Schafft es Audi gegenüber Tesla, was Elektroautos betrifft, aufzuholen? Mosch: Nun, was die Qualität und Präzision des Fahrzeugbaus anbelangt, müssen viele Hersteller erst mal gegenüber Audi aufholen. Tesla-Chef Elon Musk hat das erkannt und wirbt vermutlich deswegen auch gerne um Audi-Fachleute aus Planung und Produktion.
Wo soll Audi in zehn Jahren stehen? Ist Audi dann wieder die Nummer zwei unter den Premium-Herstellern? Mosch: In zehn Jahren soll Audi die Nummer eins unter den PremiumHerstellern hinsichtlich ökologischer Nachhaltigkeit in der Produktion und der Mobilität seiner Fahrzeuge sein. Wirtschaftlich stark und seiner sozialen Verantwortung gegenüber den Belegschaftsmitgliedern und der Gesellschaft bewusst und engagiert.
Audi leitet an den europäischen Standorten in den kommenden Wochen schrittweise den Wiederanlauf der Produktion ein. Wird die Gesundheit der Mitarbeiter ausreichend geschützt? Mosch: Der Wiederanlauf wird von einem umfangreichen Maßnahmenkatalog begleitet, um den Gesundheitsschutz der Beschäftigten sicherzustellen.
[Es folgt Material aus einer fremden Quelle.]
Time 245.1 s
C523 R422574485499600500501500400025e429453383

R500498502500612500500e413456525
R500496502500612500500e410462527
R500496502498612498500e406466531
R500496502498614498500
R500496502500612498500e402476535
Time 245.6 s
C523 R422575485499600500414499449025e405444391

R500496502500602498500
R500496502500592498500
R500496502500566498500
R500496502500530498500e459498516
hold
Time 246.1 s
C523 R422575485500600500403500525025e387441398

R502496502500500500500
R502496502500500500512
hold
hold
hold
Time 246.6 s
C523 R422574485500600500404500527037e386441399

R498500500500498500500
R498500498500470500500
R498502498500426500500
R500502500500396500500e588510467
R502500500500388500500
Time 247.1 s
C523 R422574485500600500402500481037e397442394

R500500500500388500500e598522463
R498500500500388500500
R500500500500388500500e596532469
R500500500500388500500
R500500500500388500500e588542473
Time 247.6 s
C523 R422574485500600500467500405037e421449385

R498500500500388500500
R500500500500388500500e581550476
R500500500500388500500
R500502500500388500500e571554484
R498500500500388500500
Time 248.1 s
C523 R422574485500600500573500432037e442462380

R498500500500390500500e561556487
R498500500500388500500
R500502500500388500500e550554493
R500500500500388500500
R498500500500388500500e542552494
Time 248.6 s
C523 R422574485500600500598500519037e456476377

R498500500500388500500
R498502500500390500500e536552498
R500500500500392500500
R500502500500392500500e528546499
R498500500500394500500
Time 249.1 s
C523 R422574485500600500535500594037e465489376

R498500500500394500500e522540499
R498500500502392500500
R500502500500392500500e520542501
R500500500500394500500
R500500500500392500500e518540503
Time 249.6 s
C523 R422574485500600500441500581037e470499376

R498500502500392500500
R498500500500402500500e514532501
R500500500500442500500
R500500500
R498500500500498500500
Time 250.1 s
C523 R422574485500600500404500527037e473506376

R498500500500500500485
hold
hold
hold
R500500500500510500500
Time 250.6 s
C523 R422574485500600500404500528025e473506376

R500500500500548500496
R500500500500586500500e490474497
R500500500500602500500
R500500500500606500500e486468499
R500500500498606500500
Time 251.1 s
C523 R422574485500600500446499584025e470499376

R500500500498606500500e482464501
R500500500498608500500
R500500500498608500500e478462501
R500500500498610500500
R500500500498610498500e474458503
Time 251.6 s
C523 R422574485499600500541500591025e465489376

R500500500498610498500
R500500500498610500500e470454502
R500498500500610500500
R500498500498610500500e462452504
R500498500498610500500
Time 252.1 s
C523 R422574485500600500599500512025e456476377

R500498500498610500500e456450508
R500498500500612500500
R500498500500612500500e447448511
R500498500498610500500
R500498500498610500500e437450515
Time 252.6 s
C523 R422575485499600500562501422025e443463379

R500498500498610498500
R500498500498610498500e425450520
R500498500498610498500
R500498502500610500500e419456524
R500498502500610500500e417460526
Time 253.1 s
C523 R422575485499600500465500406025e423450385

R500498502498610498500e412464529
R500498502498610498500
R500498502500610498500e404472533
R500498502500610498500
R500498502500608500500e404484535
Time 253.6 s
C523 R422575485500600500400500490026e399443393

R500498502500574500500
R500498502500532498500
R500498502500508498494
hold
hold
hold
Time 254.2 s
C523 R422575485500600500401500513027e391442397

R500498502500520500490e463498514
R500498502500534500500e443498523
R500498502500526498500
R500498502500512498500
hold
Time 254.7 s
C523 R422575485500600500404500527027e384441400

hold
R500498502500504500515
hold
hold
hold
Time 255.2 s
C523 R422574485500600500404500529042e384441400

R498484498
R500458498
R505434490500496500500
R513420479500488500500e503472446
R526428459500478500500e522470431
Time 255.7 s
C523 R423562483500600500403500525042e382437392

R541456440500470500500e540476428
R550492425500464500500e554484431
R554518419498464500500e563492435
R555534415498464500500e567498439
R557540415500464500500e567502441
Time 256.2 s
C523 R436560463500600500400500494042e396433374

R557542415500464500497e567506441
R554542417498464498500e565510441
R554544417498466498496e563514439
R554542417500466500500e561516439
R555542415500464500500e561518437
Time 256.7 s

Dieser umfasst beispielsweise konkrete Abstands- und Hygieneregeln, eine angepasste Schichtfahrweise, um Kontakte zu vermeiden, und die Pflicht zu Mund- und Nasenschutz in Bereichen, wo Abstände von 1,5 Meter nicht möglich sind. An kritischen Arbeitsplätzen hat das Unternehmen auch physische Abgrenzungen geschaffen.
Peter Mosch wurde 1972 in Neuburg geboren. Er ist Audi-Gesamtbetriebsratschef und Mitglied im Audi- und VW-Aufsichtsrat.